High-Level Disordered Metal-Organic Frameworks Synthesized by Interference-Oriented Attachment for Electrochemical Anion Sieve.

ABSTRACT

Disordered MOFs seamlessly amalgamate the robust stability and pore tunability inherent in crystalline MOFs with the advantages derived from abundant defects and active sites present in amorphous structures. This study pioneers the use of the interference-oriented attachment (IOA) mechanism to meticulously craft the morphology and crystal growth of MIL-101(Cr) (Cr-MOF), resulting in the successful synthesis of a high-level disordered Cr-MOF boasting an enhanced array of active sites and exceptional electrochemical properties.

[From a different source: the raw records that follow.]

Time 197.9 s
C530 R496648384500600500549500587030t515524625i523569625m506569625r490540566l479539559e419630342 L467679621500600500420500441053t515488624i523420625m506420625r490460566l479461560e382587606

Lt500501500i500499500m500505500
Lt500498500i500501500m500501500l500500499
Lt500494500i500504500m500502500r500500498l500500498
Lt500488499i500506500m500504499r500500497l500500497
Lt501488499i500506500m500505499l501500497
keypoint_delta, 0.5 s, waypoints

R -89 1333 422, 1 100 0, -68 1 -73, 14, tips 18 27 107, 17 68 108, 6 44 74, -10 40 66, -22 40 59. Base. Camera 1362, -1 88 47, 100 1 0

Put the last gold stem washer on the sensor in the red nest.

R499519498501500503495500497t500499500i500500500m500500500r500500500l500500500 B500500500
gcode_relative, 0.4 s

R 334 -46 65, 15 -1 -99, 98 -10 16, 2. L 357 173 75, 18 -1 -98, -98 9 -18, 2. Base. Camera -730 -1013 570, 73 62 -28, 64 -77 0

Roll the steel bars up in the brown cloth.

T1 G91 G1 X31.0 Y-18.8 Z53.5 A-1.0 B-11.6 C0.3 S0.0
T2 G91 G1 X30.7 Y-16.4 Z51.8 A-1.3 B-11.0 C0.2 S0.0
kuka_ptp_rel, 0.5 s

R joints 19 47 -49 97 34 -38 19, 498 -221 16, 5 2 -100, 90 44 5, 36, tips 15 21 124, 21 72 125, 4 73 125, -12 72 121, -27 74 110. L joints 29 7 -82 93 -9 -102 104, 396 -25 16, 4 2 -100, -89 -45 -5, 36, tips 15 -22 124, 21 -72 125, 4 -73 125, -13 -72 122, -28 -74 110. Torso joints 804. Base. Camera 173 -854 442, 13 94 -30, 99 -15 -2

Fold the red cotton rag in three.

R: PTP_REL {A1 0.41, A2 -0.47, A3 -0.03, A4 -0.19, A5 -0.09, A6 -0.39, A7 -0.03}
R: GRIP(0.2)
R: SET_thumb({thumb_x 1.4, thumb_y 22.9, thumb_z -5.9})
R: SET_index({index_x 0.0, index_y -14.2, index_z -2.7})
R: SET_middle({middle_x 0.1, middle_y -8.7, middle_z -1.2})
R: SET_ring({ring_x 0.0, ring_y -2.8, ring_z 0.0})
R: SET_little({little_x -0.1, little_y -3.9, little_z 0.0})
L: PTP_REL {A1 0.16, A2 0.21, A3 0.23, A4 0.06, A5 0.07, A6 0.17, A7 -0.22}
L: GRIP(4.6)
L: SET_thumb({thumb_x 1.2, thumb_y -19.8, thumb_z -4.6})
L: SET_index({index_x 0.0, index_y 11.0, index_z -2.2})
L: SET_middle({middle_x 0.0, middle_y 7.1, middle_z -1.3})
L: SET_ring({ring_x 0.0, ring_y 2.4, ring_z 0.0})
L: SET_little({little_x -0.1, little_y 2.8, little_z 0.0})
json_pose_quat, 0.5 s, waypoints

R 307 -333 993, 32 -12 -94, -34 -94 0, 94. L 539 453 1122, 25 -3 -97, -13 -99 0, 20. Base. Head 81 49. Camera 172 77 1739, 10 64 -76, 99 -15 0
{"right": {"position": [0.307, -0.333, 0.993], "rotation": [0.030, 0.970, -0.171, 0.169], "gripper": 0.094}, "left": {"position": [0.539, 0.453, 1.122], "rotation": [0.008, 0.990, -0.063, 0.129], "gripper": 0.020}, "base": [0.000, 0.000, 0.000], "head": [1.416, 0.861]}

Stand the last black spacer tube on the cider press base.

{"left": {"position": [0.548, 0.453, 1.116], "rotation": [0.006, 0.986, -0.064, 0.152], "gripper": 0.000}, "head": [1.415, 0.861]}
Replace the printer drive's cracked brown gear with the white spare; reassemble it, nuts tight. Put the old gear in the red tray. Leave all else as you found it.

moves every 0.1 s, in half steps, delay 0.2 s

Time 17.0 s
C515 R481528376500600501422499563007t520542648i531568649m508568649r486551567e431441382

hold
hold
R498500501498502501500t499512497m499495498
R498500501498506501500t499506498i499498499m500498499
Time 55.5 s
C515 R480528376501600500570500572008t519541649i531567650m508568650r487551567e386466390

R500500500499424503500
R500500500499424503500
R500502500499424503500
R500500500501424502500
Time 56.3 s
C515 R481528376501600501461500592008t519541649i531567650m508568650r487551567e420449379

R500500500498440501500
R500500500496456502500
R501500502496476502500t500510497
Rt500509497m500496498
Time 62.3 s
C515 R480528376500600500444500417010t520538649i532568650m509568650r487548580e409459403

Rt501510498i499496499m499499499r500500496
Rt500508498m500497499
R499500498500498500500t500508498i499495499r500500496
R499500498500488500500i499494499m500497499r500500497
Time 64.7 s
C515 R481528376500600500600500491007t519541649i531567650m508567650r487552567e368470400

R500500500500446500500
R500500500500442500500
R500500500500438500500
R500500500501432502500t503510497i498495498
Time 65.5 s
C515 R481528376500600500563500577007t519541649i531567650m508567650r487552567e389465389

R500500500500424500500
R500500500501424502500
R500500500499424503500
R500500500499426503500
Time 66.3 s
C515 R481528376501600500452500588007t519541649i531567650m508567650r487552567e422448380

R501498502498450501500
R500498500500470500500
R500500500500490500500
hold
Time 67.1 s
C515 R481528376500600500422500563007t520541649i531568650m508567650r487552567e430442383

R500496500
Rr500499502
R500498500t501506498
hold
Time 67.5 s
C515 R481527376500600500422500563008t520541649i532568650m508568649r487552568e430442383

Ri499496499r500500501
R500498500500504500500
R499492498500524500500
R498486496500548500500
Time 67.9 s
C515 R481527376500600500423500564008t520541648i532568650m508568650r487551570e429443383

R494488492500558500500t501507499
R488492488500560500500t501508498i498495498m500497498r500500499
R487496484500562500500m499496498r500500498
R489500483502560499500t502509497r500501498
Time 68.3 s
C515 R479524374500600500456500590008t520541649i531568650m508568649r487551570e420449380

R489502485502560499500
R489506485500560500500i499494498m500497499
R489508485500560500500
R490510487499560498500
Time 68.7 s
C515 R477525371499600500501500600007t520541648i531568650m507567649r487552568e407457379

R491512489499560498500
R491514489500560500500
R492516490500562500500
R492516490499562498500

The correlation between disordered structures and the electrochemical properties of MOFs are elucidated using the lattice distortion index and fractal dimension. The high-level disordered MOF electrode showcases a remarkable fluoride sieving effect, outperforming conventional fluoride removal materials with a remarkable fluoride adsorption capacity of 41.04 mgNaF gelectrodes -1. First-principles calculations, in conjunction with relevant experiments, provided further validation that the disordered structure significantly enhances the defluorination performance of the material. This study introduces a novel approach for the direct bottom-up synthesis of high-level disordered MOFs, showcasing their potential for applications in electrochemical water treatment.